The decline in net capital inflow was mainly in private capital, where a net inward movement of over $150 million in 1954 was succeeded by a net outflow of almost $10 million in 1955. This was attributable partly to the near completion of investments in the new gold mines and uranium plants and partly to the rise of interest rates in London above the South African level.

India’s balance of payments in 1955 showed a stronger position than in 1954. Both exports and imports were higher, and India was able to increase its foreign exchange holdings, even after repurchases of rupees from the Fund. The value of exports was greater than in 1954 by 7 per cent. This was mainly the result of an increase in the volume of exports, mostly of raw materials-vegetable oils, shellac, and raw cotton. Exports of tea and cotton textiles declined, while exports of jute manufactures increased moderately. The increase of 5 per cent in the value of imports, resulting partly from higher prices, was concentrated mainly on capital goods, industrial materials, and machinery, closely linked to India’s development program. Imports of grain, partly on government account, were somewhat less than in 1954. During the second half of the year, however, in an effort to check rising food prices, the Government released grain from stocks accumulated earlier, and early in 1956 announced its intention to build up additional food reserves through purchases of wheat from the United States and other sources and of rice from Burma.

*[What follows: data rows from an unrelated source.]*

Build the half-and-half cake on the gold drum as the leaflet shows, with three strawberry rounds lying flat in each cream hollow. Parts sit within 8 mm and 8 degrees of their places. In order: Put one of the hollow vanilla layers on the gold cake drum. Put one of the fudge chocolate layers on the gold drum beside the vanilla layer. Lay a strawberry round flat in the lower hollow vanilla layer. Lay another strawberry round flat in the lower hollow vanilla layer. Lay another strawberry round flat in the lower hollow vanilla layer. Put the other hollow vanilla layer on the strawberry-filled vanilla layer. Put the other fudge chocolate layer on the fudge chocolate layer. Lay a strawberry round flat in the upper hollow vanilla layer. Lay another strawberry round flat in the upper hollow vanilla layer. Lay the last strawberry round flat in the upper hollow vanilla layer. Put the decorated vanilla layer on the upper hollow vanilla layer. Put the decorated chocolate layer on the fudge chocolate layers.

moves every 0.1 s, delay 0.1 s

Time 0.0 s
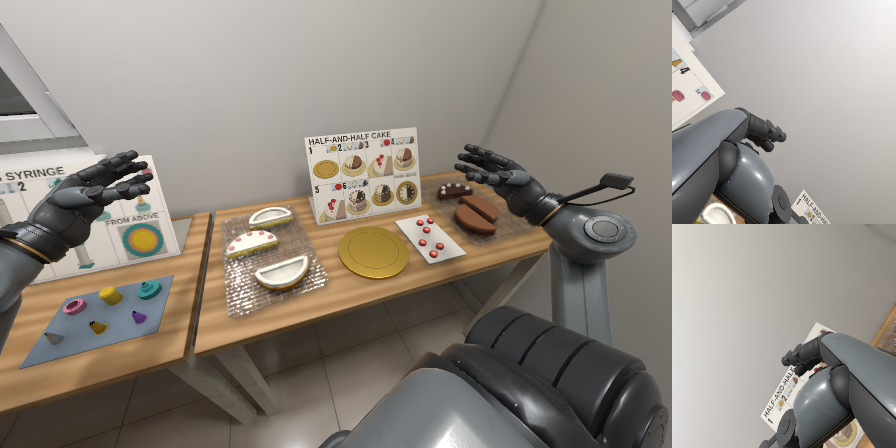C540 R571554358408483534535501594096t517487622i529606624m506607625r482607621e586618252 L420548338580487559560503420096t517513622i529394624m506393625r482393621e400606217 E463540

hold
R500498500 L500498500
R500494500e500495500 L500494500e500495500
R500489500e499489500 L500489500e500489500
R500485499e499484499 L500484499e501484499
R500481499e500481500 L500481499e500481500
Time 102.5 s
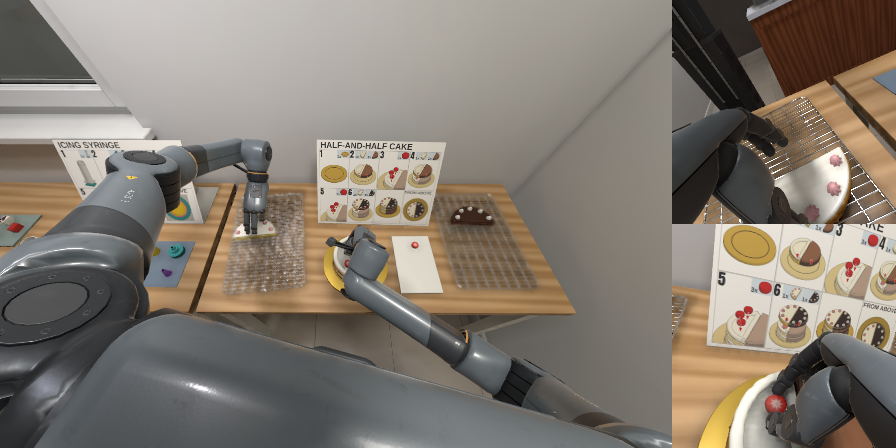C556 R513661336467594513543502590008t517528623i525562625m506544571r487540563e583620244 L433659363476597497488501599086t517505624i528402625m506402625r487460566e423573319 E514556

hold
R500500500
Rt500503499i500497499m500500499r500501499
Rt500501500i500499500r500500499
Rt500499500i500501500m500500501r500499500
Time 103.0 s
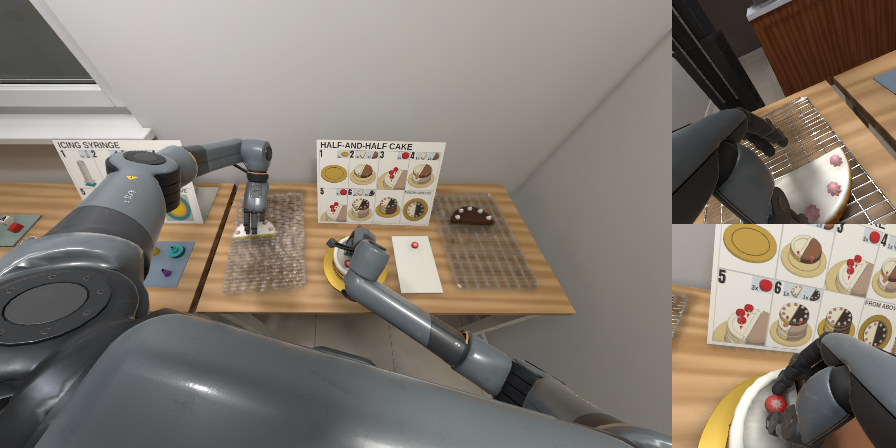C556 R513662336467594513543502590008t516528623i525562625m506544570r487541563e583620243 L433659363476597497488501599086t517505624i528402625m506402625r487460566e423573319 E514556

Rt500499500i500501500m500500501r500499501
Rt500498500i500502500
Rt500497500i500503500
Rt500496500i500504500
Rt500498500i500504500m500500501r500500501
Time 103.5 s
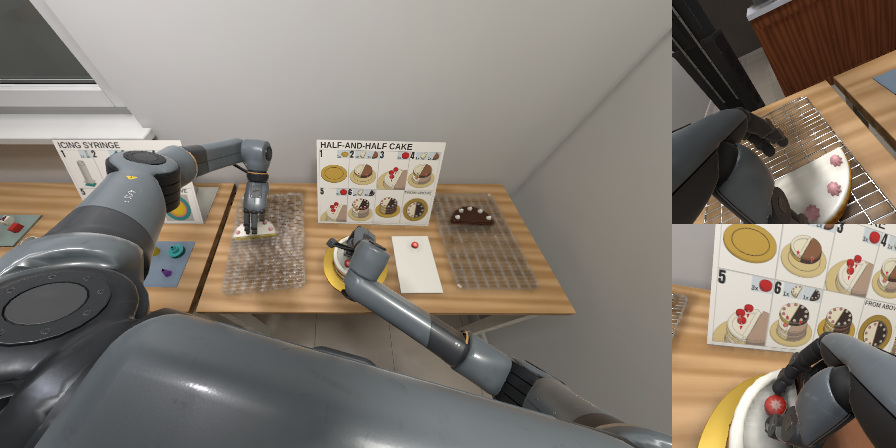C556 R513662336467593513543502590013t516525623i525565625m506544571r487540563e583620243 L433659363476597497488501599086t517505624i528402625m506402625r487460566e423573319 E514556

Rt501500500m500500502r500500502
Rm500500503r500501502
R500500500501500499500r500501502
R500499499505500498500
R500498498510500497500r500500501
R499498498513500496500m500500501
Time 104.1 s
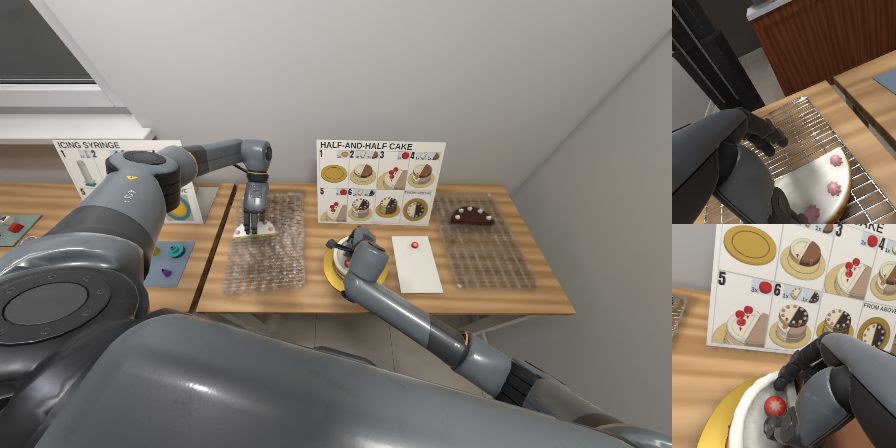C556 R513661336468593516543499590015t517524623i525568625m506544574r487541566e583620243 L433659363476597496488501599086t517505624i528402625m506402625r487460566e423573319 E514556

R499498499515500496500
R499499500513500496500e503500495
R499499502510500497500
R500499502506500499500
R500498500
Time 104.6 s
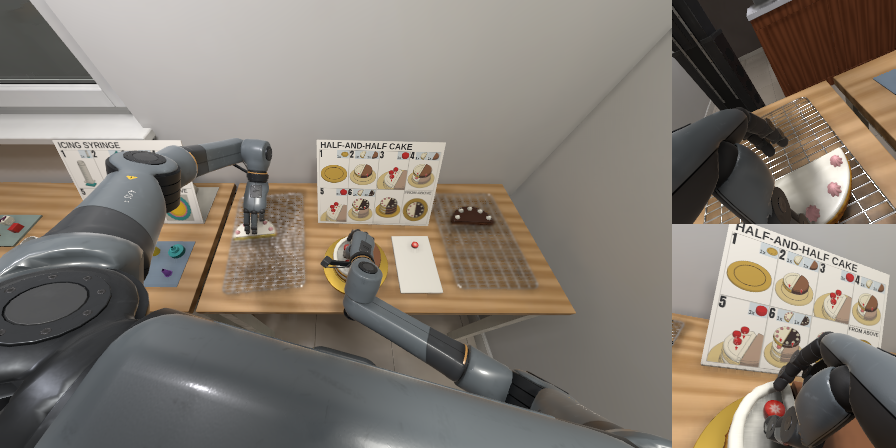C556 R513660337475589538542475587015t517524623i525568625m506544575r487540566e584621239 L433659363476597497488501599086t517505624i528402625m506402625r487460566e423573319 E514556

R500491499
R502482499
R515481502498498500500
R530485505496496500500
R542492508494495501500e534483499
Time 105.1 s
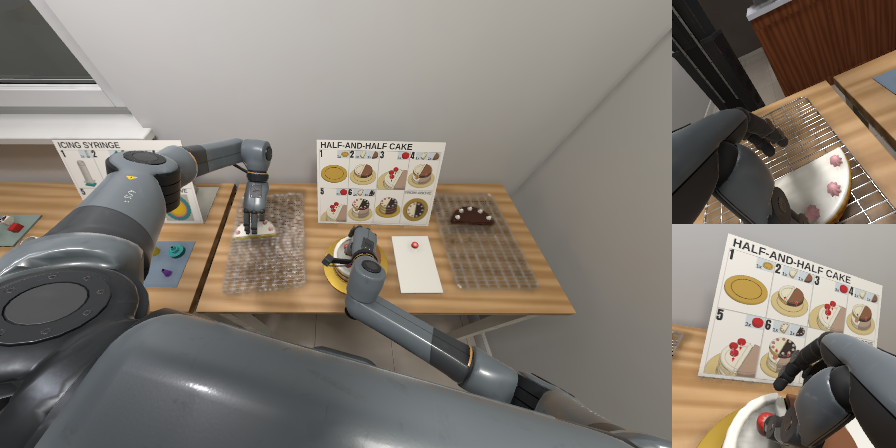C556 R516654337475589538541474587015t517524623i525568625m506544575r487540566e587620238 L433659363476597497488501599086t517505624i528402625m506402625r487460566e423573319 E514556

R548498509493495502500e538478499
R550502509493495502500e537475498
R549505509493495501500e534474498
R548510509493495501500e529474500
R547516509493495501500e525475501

The balance of payments of Mexico showed a striking improvement in 1955, resulting largely from a considerable rise in net receipts on current account, and from large-scale repatriation of private capital. Excellent coffee and cotton crops permitted a sizable expansion in the volume of their exports, far outweighing the effects of lower prices. Larger exports of silver and fuel oil and higher prices for metals further added to the increase in export receipts. Net earnings from tourist traffic also showed a substantial gain. The increase in imports was concentrated on capital goods; food imports were reduced as favorable crops provided larger domestic grain supplies. The rise in the current surplus and the return of flight capital more than doubled foreign exchange reserves in the course of the year; by the end of December they had reached the record figure of $435 million.

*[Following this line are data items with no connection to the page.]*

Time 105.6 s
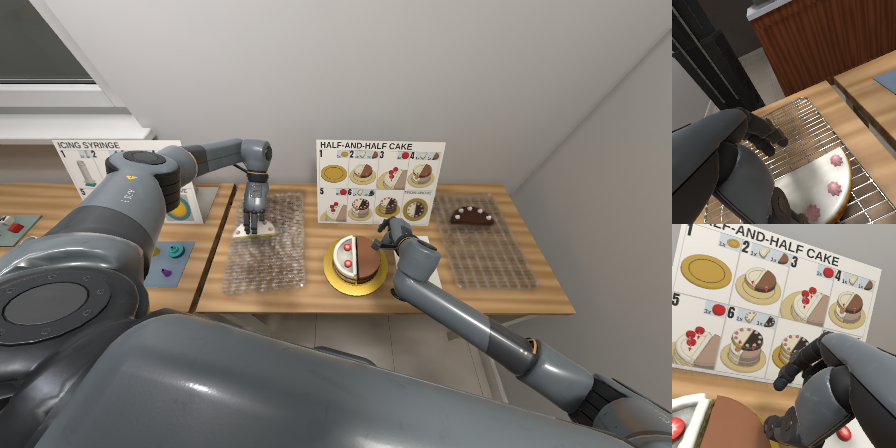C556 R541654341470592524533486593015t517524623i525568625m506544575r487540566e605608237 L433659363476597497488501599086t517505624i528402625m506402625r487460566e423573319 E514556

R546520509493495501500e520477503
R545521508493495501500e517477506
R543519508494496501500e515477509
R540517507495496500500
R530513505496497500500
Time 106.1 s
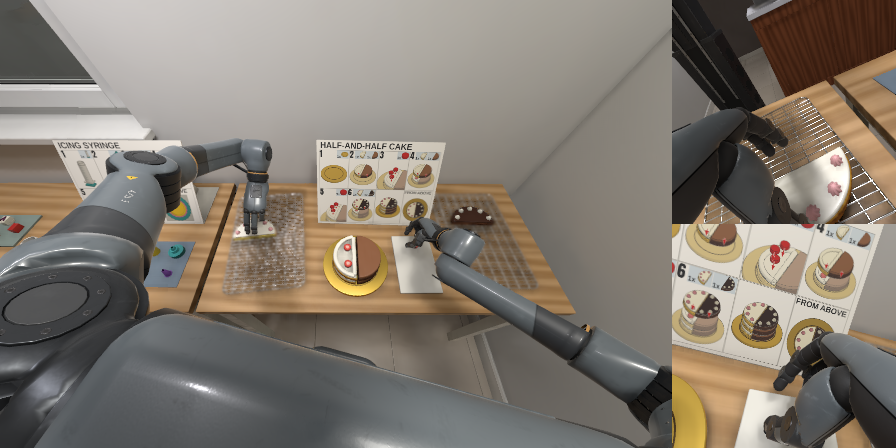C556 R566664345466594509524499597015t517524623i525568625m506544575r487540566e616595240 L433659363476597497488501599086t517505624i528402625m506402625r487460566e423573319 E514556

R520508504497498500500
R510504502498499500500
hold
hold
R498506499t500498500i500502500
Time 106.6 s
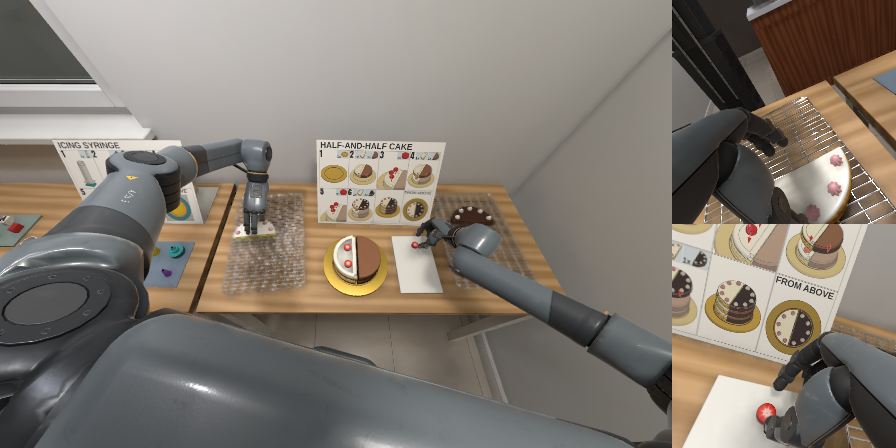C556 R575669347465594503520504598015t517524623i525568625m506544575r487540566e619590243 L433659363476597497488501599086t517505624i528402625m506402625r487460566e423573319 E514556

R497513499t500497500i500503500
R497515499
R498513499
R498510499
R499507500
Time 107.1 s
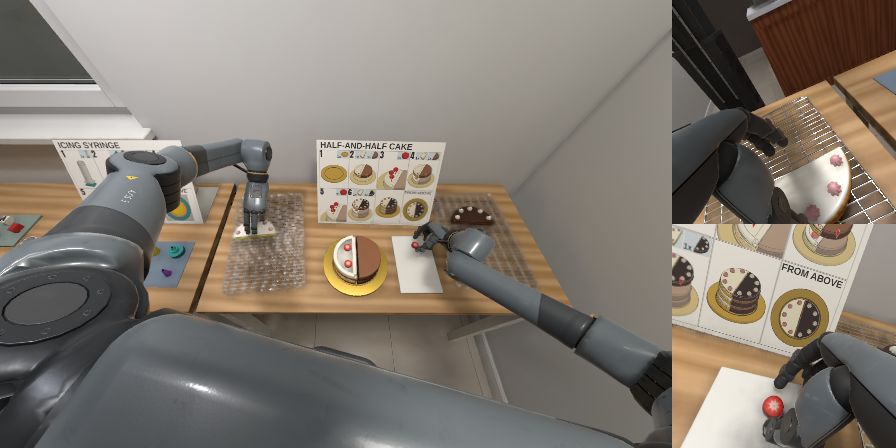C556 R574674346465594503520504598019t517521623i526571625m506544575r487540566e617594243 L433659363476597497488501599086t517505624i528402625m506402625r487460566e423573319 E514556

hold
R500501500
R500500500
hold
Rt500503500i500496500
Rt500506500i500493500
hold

In Peru, average export prices remained virtually unchanged, but an expanded volume of trade increased exports by roughly 9 per cent. After a period of stability under the Government’s stabilization program of 1954, pressures recurred in the second half of 1955, arising from increasing public and private investment and expanding business activity sustained by bank credit expansion. As a result, imports for the year as a whole increased far more than exports. This reversed the previous growth of reserves which, after having reached a peak of $58 million at the end of July, declined to $47 million by February 1956. Reserves subsequently recovered by the end of April to $53 million, primarily because of favorable markets for mineral exports. Moreover, late in 1955 the Government slowed down the rate of public investment and adopted measures of credit restraint with a view to checking the rising domestic demand.

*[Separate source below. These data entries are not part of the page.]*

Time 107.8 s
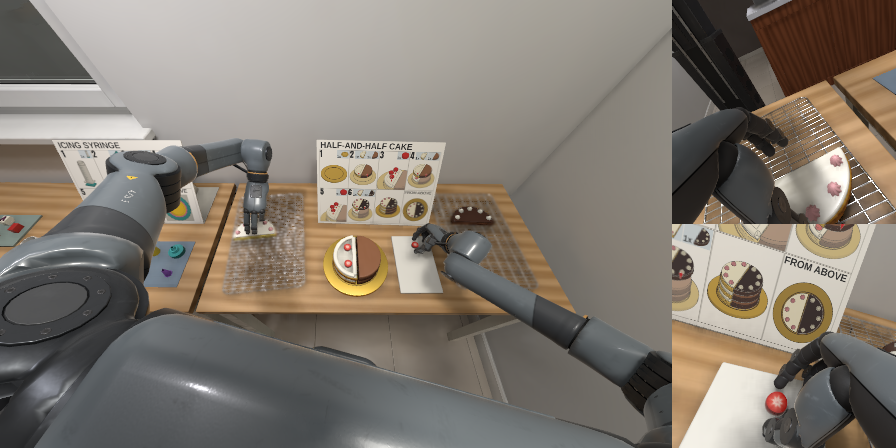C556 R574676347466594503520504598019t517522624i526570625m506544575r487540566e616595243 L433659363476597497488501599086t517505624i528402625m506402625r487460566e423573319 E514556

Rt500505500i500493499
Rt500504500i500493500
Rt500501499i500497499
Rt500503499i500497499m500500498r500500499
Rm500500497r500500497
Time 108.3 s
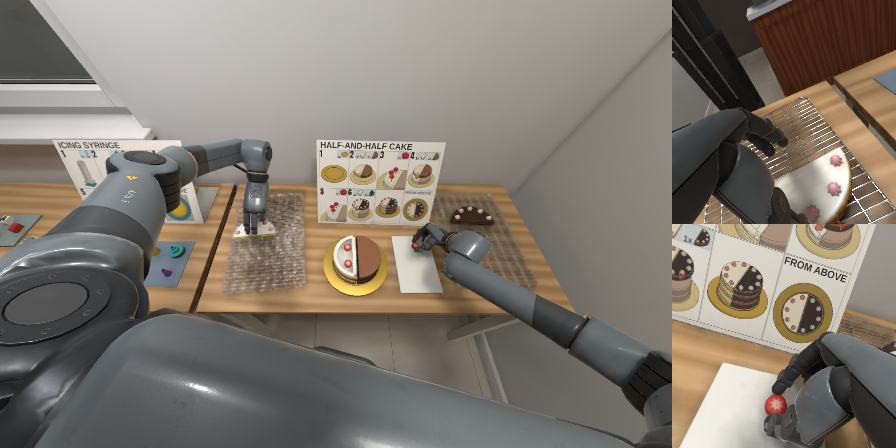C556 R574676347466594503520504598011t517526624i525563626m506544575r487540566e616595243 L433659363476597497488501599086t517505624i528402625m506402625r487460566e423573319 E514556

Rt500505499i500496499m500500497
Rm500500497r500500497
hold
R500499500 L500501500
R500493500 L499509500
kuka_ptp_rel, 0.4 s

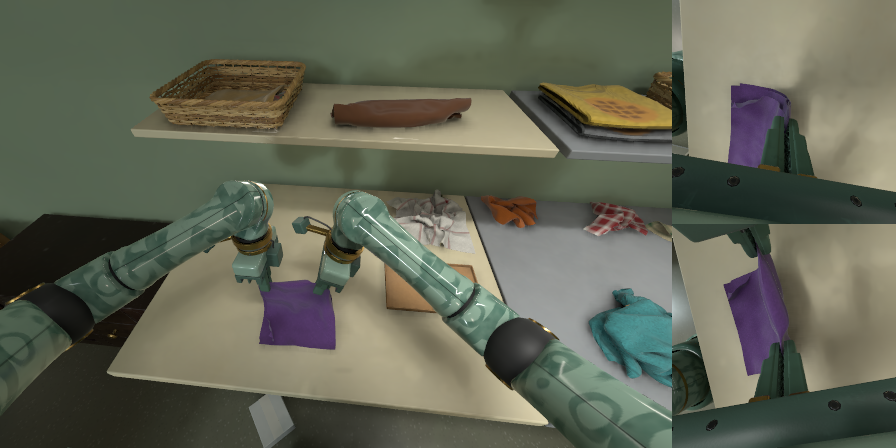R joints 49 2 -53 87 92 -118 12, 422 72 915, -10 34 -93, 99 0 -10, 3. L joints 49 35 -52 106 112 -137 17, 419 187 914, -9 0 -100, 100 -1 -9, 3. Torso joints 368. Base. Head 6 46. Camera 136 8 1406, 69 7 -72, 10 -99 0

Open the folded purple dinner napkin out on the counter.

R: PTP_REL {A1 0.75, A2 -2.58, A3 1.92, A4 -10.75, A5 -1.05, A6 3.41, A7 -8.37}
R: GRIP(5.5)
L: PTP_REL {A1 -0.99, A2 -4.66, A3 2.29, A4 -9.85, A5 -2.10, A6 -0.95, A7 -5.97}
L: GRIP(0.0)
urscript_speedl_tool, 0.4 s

Yugoslavia’s trade balance and payments position deteriorated considerably from 1954 to 1955. A high level of internal demand, caused by a high rate of investment in the industrial sector, as well as the poor grain crop in 1954, limited expansion of exports, and were largely responsible for a sharp increase in imports of both capital and consumer goods. As in 1954 the largest part of the trade deficit was covered by U. S. grants and by U. S. credits, financing the sale of surplus foodstuffs. Late in 1955, the Government took new and more energetic steps to slow down the rate of industrial investment and to raise agricultural production.

Finland profited from the high level of demand in 1955 for timber, pulp, and paper, and was able to expand exports at somewhat higher prices. Imports rose by roughly the same amount; the current account surplus was only slightly below that of 1954 and reserves increased somewhat. A general strike early in 1956 hampered the expected further expansion in output and exports.

Import prices c.i.f.; export prices f.o.b.